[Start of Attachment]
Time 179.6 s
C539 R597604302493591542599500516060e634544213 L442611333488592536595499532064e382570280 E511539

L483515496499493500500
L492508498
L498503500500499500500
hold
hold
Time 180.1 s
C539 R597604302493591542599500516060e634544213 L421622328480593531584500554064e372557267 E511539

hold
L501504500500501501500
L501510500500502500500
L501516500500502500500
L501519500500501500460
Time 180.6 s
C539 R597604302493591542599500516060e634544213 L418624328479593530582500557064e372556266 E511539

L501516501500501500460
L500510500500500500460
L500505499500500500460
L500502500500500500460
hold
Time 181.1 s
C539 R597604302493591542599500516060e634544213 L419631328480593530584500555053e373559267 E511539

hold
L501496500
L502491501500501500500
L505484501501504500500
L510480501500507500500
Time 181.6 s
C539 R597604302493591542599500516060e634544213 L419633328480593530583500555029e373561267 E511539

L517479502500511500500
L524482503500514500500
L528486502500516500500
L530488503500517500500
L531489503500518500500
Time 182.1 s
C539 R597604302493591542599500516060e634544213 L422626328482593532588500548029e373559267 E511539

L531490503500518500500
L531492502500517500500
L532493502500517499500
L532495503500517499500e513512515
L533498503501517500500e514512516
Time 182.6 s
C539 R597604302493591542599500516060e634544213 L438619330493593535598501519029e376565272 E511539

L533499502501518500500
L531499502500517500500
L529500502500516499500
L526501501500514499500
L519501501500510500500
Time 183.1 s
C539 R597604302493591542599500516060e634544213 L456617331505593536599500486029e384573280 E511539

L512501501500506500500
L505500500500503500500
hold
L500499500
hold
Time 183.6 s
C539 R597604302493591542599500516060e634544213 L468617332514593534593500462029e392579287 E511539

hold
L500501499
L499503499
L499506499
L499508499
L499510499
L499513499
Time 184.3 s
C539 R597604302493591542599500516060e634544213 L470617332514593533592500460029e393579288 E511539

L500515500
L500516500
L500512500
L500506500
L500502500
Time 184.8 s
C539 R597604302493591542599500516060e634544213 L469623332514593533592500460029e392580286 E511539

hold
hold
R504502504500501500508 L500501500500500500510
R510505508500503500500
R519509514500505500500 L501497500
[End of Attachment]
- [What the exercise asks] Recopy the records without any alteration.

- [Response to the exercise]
Time 179.6 s
C539 R597604302493591542599500516060e634544213 L442611333488592536595499532064e382570280 E511539

L483515496499493500500
L492508498
L498503500500499500500
hold
hold
Time 180.1 s
C539 R597604302493591542599500516060e634544213 L421622328480593531584500554064e372557267 E511539

hold
L501504500500501501500
L501510500500502500500
L501516500500502500500
L501519500500501500460
Time 180.6 s
C539 R597604302493591542599500516060e634544213 L418624328479593530582500557064e372556266 E511539

L501516501500501500460
L500510500500500500460
L500505499500500500460
L500502500500500500460
hold
Time 181.1 s
C539 R597604302493591542599500516060e634544213 L419631328480593530584500555053e373559267 E511539

hold
L501496500
L502491501500501500500
L505484501501504500500
L510480501500507500500
Time 181.6 s
C539 R597604302493591542599500516060e634544213 L419633328480593530583500555029e373561267 E511539

L517479502500511500500
L524482503500514500500
L528486502500516500500
L530488503500517500500
L531489503500518500500
Time 182.1 s
C539 R597604302493591542599500516060e634544213 L422626328482593532588500548029e373559267 E511539

L531490503500518500500
L531492502500517500500
L532493502500517499500
L532495503500517499500e513512515
L533498503501517500500e514512516
Time 182.6 s
C539 R597604302493591542599500516060e634544213 L438619330493593535598501519029e376565272 E511539

L533499502501518500500
L531499502500517500500
L529500502500516499500
L526501501500514499500
L519501501500510500500
Time 183.1 s
C539 R597604302493591542599500516060e634544213 L456617331505593536599500486029e384573280 E511539

L512501501500506500500
L505500500500503500500
hold
L500499500
hold
Time 183.6 s
C539 R597604302493591542599500516060e634544213 L468617332514593534593500462029e392579287 E511539

hold
L500501499
L499503499
L499506499
L499508499
L499510499
L499513499
Time 184.3 s
C539 R597604302493591542599500516060e634544213 L470617332514593533592500460029e393579288 E511539

L500515500
L500516500
L500512500
L500506500
L500502500
Time 184.8 s
C539 R597604302493591542599500516060e634544213 L469623332514593533592500460029e392580286 E511539

hold
hold
R504502504500501500508 L500501500500500500510
R510505508500503500500
R519509514500505500500 L501497500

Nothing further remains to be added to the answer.